Isaac Asimov, Io, Robot
Prefazione
L'uomo di fil di ferro è un gioiellino della letteratura fantascientifica italiana del '900 ingiustamente ignorato. Pubblicato una prima volta a puntate sul Giornale illustrato dei viaggi nel 1930, fu riproposto in volume nel 1932 da Sonzogno, per poi sparire dalla circolazione editoriale; a tutt'oggi ne è disponibile una sola copia pubblica presso la Biblioteca Nazionale Centrale di Firenze.
Nel nulla resta pure il suo autore, Ciro Kahn, o Khan come riportato in un altro romanzo di genere pubblicato nel 1931 intitolato Gli astronauti del polline. Evidentemente uno pseudonimo del cui utilizzatore non si conosce alcun dato biografico.
Eppure già da questi rapidi cenni ci sarebbe materiale sufficiente per accendere l'attenzione sul romanzo. In primo luogo perché si tratta di fantascienza italiana. Genere che nel nostro paese è sempre stato snobbato da autori e critica come letteratura di bassa lega per palati poco raffinati. Uno stereotipo infondato naturalmente, poiché la fantascienza, evoluzione tecno-futuribile del fantastico, ha saputo offrire spunti di riflessione sulla società arguti e approfonditi al pari di generi considerati più nobili. Si pensi ad esempio a Cronache marziane o a Fahrenheit 451 di Ray Bradbury, per non dire comunque dell'importanza che lo stesso Italo Calvino, unico nel bel paese, riconobbe al genere, intuendone ed evidenziandone i collegamenti con il fantastico cinquecentesco, come attraverso un fiume carsico. Il Calvino delle Cosmicomiche evidentemente, ma anche quello del Visconte dimezzato e, ancor più, del Cavaliere inesistente.
E proprio quest'ultimo, se un antenato blasonato si vuole cercare, accosteremmo al romanzo di Kahn. Il protagonista, l'automa Zeta Otto, pur con personalità e vicende molto diverse, ricorda infatti l'Agilulfo calviniano.
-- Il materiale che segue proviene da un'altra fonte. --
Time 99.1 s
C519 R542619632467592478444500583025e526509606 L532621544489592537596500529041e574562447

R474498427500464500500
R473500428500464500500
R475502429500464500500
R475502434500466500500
Inoltre gli interrogativi che l'automa si pone a proposito del rapporto con gli umani anticipano di vent'anni le tematiche della saga robotica di Isaac Asimov. Così come la Roma futuribile, in cui è ambientato il romanzo, precorre di molto tempo le metropoli di film come Blade runner e di anime come Ghost in the shell.
Il tutto però senza mai perdere la credibilità della costruzione immaginaria, che mantiene una propria verosimiglianza. Diremmo infatti che, tra le varie visioni dell'oggi proposte dalla fantascienza dell'ultimo secolo, quella di Kahn è tra le più azzeccate. Certamente non deve essere estranea la lezione del futurismo la quale, anziché inventare improbabili novità, spinge a portare agli estremi quanto già esistente. Per dirlo in altre parole: non nuove macchine, ma macchine più performanti.
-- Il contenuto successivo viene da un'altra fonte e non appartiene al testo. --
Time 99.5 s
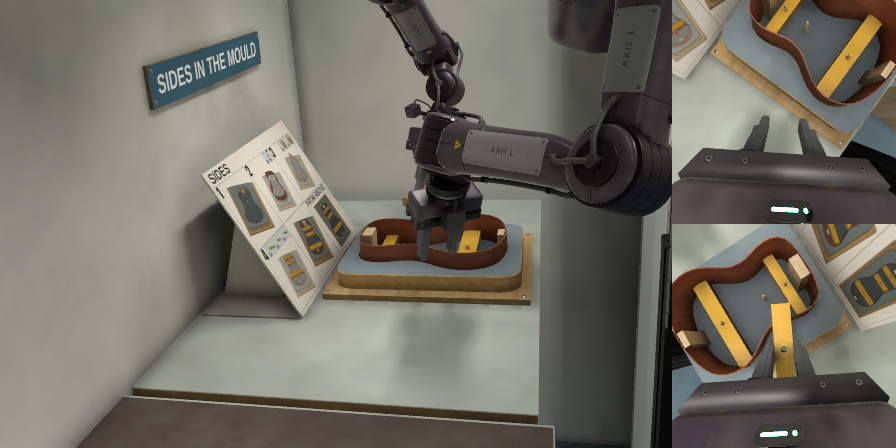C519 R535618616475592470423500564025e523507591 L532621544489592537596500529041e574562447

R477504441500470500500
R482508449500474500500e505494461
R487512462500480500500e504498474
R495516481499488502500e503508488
E parlare di futurismo introduce l'altra importante chiave di lettura dell'Uomo di fil di ferro: il fascismo. Pubblicato in piena epoca fascista, quando ormai il regime ha rivelato il proprio vero volto, il libro risente moltissimo del suo tempo. Vi è tutta un'atmosfera militarista e gerarchista, di grandeur, di romanità, pur senza mai riferimenti espliciti alla dittatura. Così come, pur non essendovi critiche al regime, tornano ripetutamente posizioni di forte perplessità sui suoi riferimenti culturali e i suoi atteggiamenti.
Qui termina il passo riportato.